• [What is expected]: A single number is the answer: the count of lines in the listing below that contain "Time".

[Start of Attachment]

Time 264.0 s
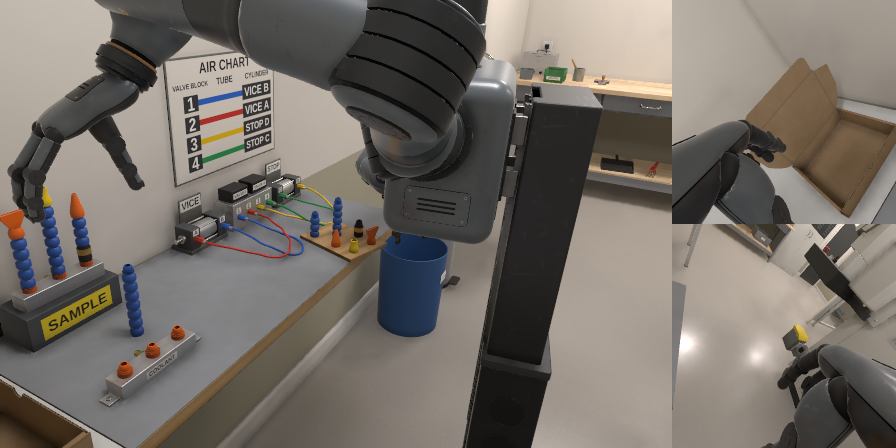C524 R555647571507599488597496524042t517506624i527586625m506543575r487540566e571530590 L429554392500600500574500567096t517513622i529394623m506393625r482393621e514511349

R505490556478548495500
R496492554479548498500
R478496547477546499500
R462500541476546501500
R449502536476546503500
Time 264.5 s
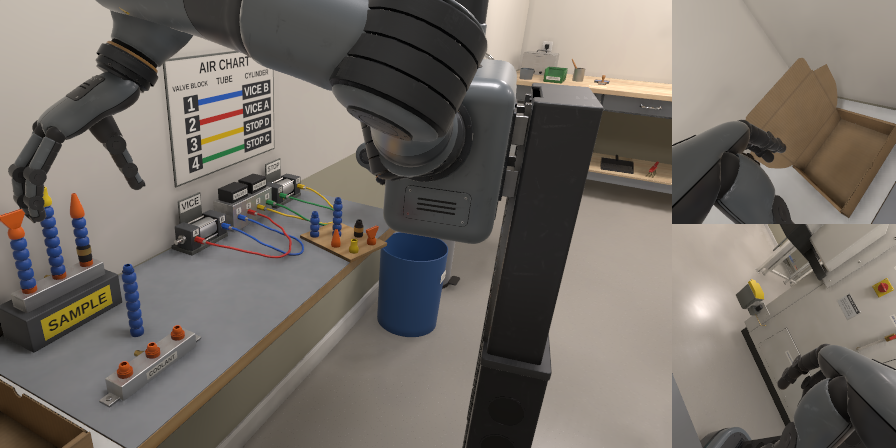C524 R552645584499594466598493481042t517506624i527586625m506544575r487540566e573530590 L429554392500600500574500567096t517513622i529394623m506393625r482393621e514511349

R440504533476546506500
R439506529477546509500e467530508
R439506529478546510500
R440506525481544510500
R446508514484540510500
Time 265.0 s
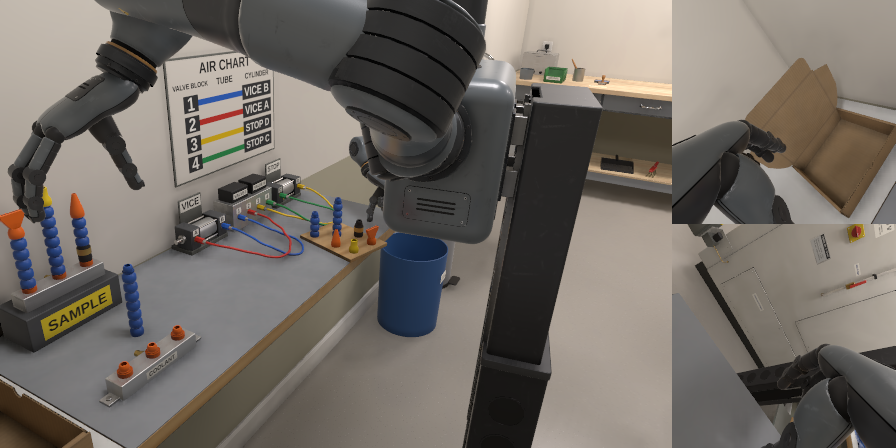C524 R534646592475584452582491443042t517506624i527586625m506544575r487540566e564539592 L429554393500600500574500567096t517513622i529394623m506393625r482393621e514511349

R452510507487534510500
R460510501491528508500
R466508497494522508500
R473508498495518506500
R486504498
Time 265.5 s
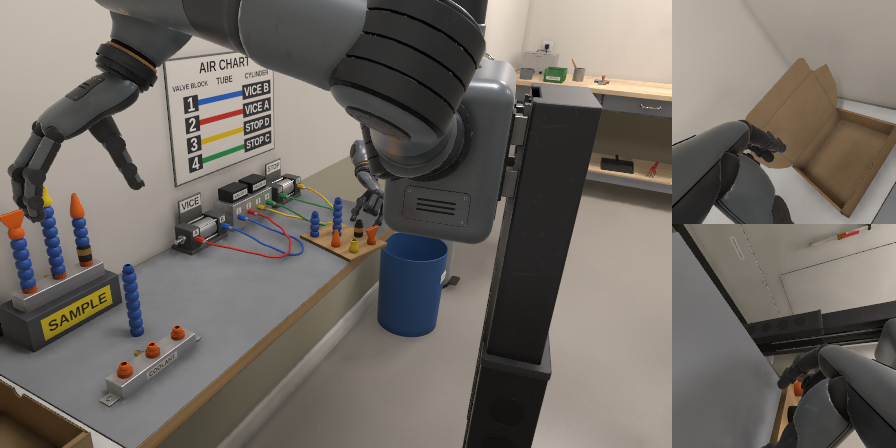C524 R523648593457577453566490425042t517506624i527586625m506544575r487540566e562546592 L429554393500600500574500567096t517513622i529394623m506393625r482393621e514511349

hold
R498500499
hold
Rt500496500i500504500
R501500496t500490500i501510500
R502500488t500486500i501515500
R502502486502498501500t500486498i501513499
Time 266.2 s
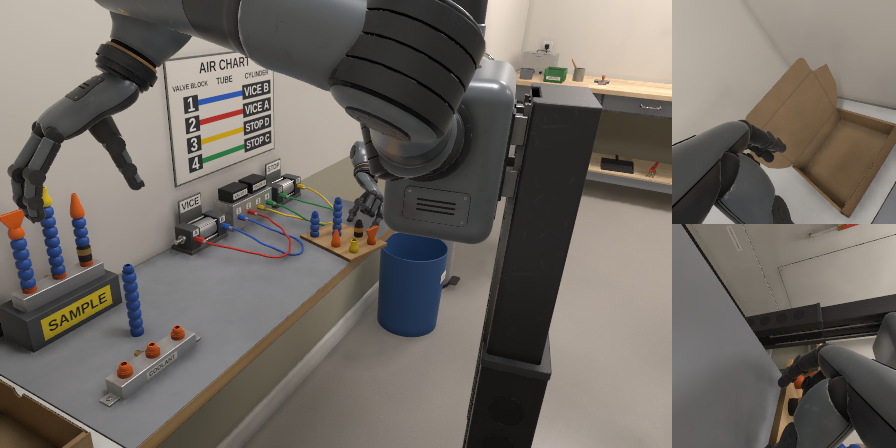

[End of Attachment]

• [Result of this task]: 5